High-Dose Dexamethasone Reduces Bortezomib-Induced Thrombocytopenia.

Introduction: Bortezomib (B)-induced thrombocytopenia is a well documented adverse event; platelet nadir occur typically around day 10–12 of B therapy. The exact mechanism remains unknown but is not associated with reduced/abnormal marrow megakaryocytes. We postulated that corticosteroids could modulate the impact of B on the platelet budding, release or survival.

Method: A retrospective analysis was performed on patients with relapsed or refractory multiple myeloma, treated with B (1.3mg/m2 IV bi-weekly q3 weeks) ± Dex (20mg/d on day of, and day after, bortezomib) at our Institute between February 2005 to February 2007. Data was abstracted regarding patients’ baseline characteristics, platelet count at the beginning, at nadir, and the percentage of platelet reduction as well as the number of platelet transfusions with each treatment cycle. Comparisons of these parameters between the two groups were performed using the two-sample t-test.

Results: Forty one patients received a median of 4 cycles (range 1–10) of B ± D. Seven patients had dex only episodically with different cycles of B, and were excluded from analysis. Of the remaining 34 patients, 16 pts had a total of 75 cycles with dex, and 18 pts had a total of 65 cycles without dex. Baseline characteristics were similar in both groups including age, stage of disease, percentage of bone marrow plasma cell infiltration and mean platelet count prior to cycle 1 (196 × 109/l in the B+Dex group vs.160 × 109/l in the B without Dex group; p=0.27). Patients who received dexamethasone had a higher mean platelet count at the start of each new cycle (217 × 109/l vs. 171 × 109/l; p=0.002), a higher nadir platelet count (149 × 109/l vs. 88 × 109/l; p<0.001) and a lower mean platelet reduction (33% vs. 51%; p<0.001) per treatment cycle. Patients who did not receive dex required more platelet transfusions (p=0.004); on average 1 adult pool platelet per treatment cycle. Those who required transfusions had lower baseline platelets at the beginning of cycle 1.
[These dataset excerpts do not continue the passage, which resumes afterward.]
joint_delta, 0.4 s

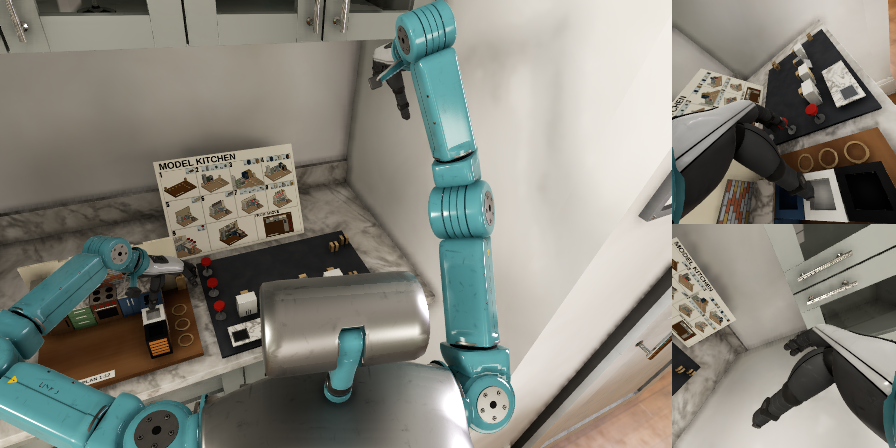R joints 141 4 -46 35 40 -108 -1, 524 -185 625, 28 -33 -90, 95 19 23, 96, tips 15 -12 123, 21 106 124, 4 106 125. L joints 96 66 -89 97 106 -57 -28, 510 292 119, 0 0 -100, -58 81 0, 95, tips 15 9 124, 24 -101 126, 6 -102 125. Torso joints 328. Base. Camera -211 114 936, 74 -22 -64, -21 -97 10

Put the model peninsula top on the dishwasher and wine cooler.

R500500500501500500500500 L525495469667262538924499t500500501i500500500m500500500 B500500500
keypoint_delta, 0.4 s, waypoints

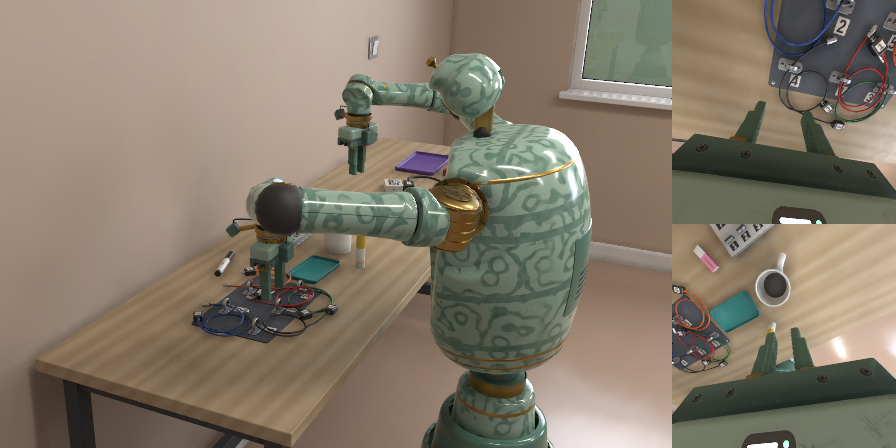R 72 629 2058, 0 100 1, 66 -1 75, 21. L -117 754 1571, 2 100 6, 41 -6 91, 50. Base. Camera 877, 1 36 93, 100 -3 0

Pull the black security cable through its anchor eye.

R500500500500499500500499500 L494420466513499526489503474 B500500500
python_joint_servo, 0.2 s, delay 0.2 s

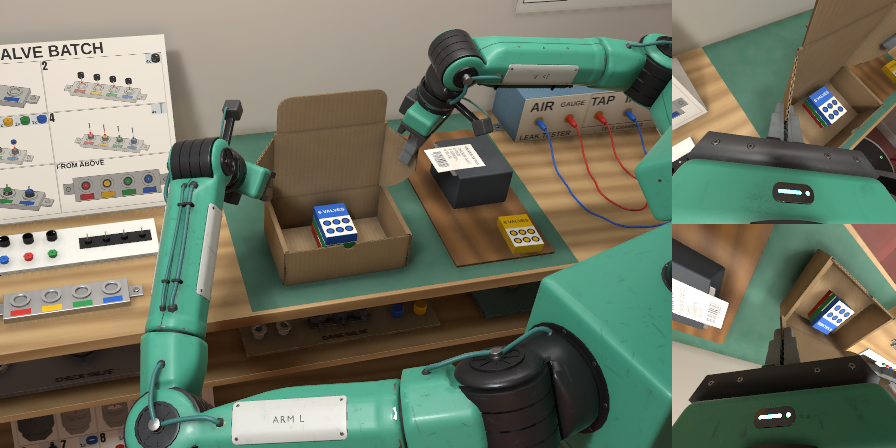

Conclusion: Bortezomib induces a reduction of platelets by approximately 50% and concurrent Dex administration reduces both the incidence and depth of bortezomib-associated thrombocytopenia, resulting in a subsequent reduction in platelet transfusion requirements. We believe that dexamethasone is likely having an effect on either platelet release or survival through anti-apoptotic mechanisms at the megakaryocyte or platelet level, or by enhancing platelet survival. Clearly further studies are required to investigate the underlying mechanisms. We recommend the concurrent use of dexamethasone for patients with low baseline platelets being treated with bortezomib.